Открыв глаза, она прежде всего увидела стакан, пролитое вино, – святой Франциск, – сразу сказала она себе, – сколько же я выпила вина? Потом она увидела кожаный солдатский ремень, брошенный на столе, и вторая мысль была уже более страшной: нет, этого не случилось, не могло случиться. Но та же мысль, совершив оборот, ответила: случилось, это должно было случиться. С тех пор как она увидела павлина на дворе в Добраве, она знала, что это должно случиться. Тогда она неясно себе представляла, как это будет – после долгого ухаживания где-то в летней добравской траве, может, после помолвки или даже после свадьбы, обо всем этом у нее не было четкого представления, но никогда она не могла подумать, что это произойдет в военном лагере, в монастыре, и после того как она уже вырвет его из сердца и из памяти, что почти одно и то же. Это не было ни в какой связи с тем, что в последнее время вторглось в ее жизнь, с иезуитом из Индий, половодьем, в котором она чуть не утонула, с грубыми домогательствами предводителя паломников; словно ничего этого не было, и она снова у окна пальцем рисует на стекле павлина, глядя из комнаты, из замкнутого пространства, на двор, на луг, где он разъезжает верхом, и ей хочется из комнаты на простор. Ты ведь желала этого, почему ты себе не признаешься? Почему никогда не признавалась раньше? Она все время мечтала, чтобы он вошел в ее комнату, оттого это сейчас и случилось, но иначе, совсем иначе, Катарина никогда не могла подумать там, в Добраве, чтобы это случилось именно так: к ней склонилось отекшее от пьянки лицо, он саблей задрал ей подол, раздвинул ноги…

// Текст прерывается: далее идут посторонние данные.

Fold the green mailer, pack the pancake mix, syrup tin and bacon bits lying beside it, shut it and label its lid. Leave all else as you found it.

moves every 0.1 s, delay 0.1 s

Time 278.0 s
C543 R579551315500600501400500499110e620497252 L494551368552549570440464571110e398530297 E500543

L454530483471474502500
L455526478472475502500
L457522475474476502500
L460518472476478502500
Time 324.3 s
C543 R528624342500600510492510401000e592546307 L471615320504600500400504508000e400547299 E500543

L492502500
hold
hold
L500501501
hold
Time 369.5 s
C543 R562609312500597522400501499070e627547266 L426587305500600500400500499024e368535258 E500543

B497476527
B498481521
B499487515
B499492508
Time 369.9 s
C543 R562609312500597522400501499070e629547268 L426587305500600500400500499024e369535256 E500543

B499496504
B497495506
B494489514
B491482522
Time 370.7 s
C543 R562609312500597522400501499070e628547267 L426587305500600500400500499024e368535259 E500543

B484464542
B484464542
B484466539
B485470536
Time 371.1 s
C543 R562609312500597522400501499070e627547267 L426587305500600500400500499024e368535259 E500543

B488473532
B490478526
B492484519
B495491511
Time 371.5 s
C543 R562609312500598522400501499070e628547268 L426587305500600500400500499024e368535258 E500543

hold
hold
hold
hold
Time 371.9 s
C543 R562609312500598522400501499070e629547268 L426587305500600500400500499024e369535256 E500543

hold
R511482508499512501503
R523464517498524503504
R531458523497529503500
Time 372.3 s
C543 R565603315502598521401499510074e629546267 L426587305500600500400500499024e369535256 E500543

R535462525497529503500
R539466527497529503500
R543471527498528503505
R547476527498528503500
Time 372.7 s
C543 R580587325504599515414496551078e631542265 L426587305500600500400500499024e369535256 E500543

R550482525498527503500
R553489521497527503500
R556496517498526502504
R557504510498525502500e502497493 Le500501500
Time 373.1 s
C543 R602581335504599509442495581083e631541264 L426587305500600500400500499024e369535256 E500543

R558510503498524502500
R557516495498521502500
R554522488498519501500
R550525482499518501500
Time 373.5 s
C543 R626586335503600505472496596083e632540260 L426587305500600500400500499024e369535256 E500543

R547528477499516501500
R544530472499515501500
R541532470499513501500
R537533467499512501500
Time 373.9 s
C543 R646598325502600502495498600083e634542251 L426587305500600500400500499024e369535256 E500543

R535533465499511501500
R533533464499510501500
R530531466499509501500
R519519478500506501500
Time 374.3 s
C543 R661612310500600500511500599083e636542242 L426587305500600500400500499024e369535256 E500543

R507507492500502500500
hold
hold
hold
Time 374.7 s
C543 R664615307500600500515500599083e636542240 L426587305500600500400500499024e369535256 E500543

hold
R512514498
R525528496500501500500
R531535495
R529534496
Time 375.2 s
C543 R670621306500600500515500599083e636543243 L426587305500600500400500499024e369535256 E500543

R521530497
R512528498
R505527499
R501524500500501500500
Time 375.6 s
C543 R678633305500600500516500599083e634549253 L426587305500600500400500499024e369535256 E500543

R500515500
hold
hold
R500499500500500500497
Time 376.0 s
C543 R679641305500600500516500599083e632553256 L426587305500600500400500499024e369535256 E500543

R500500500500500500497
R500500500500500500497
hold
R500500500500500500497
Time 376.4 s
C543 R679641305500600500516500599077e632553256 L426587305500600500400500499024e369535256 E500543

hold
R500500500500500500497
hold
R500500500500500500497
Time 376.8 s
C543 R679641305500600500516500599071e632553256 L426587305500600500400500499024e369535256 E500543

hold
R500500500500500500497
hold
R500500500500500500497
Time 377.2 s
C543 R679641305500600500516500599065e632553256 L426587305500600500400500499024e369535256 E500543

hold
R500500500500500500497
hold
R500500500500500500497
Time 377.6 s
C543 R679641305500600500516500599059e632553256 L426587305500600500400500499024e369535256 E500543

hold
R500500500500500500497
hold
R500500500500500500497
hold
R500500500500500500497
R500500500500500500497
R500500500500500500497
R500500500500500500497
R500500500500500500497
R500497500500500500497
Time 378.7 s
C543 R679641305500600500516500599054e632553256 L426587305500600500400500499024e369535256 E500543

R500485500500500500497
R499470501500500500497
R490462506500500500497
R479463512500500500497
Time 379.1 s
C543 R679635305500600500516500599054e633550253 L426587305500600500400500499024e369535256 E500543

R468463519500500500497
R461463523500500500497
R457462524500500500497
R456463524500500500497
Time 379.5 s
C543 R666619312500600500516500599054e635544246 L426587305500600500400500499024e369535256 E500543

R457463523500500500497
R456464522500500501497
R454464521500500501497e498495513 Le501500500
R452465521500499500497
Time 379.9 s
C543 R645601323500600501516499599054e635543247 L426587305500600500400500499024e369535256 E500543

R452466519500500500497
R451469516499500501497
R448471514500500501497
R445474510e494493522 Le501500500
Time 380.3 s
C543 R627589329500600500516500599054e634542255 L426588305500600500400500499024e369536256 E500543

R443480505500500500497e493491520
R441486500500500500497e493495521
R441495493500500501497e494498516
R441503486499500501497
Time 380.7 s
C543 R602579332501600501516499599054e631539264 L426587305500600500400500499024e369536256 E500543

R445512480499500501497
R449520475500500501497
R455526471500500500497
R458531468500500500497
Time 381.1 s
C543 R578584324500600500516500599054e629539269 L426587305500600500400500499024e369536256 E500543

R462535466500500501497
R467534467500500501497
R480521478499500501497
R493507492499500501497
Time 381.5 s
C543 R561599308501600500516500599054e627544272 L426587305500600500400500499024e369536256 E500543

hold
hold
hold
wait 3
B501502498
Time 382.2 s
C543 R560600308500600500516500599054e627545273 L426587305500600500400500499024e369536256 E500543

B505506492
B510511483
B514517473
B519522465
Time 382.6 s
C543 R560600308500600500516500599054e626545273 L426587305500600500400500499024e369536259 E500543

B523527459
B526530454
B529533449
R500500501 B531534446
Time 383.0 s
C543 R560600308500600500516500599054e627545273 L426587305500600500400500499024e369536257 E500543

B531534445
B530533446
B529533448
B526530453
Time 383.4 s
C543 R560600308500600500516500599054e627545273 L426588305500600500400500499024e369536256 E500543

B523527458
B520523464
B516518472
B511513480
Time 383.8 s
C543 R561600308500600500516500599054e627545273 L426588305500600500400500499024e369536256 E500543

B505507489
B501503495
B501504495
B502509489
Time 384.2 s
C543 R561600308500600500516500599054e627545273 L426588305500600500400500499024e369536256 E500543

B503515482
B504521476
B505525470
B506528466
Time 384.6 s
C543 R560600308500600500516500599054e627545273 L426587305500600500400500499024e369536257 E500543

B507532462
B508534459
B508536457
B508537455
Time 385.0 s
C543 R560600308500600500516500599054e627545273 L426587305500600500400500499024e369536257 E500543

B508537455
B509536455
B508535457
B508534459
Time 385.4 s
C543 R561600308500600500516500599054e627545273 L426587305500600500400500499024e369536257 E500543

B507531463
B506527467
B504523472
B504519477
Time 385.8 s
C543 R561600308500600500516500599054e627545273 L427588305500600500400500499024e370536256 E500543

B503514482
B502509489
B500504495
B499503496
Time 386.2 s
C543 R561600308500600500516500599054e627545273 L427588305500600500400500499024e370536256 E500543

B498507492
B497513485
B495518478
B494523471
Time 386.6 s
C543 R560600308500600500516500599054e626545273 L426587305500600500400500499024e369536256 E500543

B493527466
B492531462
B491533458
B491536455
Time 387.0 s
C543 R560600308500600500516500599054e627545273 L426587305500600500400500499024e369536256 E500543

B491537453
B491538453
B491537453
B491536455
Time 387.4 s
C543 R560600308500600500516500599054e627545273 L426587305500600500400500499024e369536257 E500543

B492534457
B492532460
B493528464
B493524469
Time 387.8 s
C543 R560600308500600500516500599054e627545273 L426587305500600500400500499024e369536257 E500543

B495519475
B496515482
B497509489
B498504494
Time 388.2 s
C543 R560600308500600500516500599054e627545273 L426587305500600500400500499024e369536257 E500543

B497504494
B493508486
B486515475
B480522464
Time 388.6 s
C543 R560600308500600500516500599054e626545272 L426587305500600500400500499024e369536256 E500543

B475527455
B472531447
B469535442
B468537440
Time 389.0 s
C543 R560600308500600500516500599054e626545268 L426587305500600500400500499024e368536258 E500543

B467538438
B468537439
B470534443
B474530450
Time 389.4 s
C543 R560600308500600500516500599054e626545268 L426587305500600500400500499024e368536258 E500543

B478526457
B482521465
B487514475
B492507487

Она порывисто поднялась и начала быстро одеваться, словно таким образом могла прогнать воспоминание об этой ночи, ей не хотелось ее вспоминать, но от этого никуда не деться, еще много раз она все припомнит, эта ночь повернула ее жизнь в какую-то другую сторону. В комнате повсюду валялись разбросанные вещи Виндиша – военные рейтузы, несколько шляп со страусовыми перьями, на столе – бинокль и свернутые в рулоны карты, на стульях – кожаные портупеи, дорожная сумка, пистолеты. Она открыла дверь и вышла в коридор, там стоял Виндиш, голый до пояса, с белым от мыльной пены лицом от шеи до глаз. Его денщик в красном мундире держал в руках полотенце и кувшин с водой.
– О, – сказал Виндиш сквозь темную щель в белой мыльной маске, – мы встали?
Катарина смотрела на здание через двор, где были сводчатые коридоры, там она тоже уже спала – прошлую ночь и еще ночь перед тем. Куда ей идти? Где спрятаться? Может, земля разверзнется под ее ногами?
– Подожди, – сказал Виндиш, – нам с тобой принесут завтрак, – он перегнулся через перила и свистнул, какой-то солдат послушно крикнул в ответ. – А пока, – сказал Виндиш, – можешь смотреть, как я бреюсь.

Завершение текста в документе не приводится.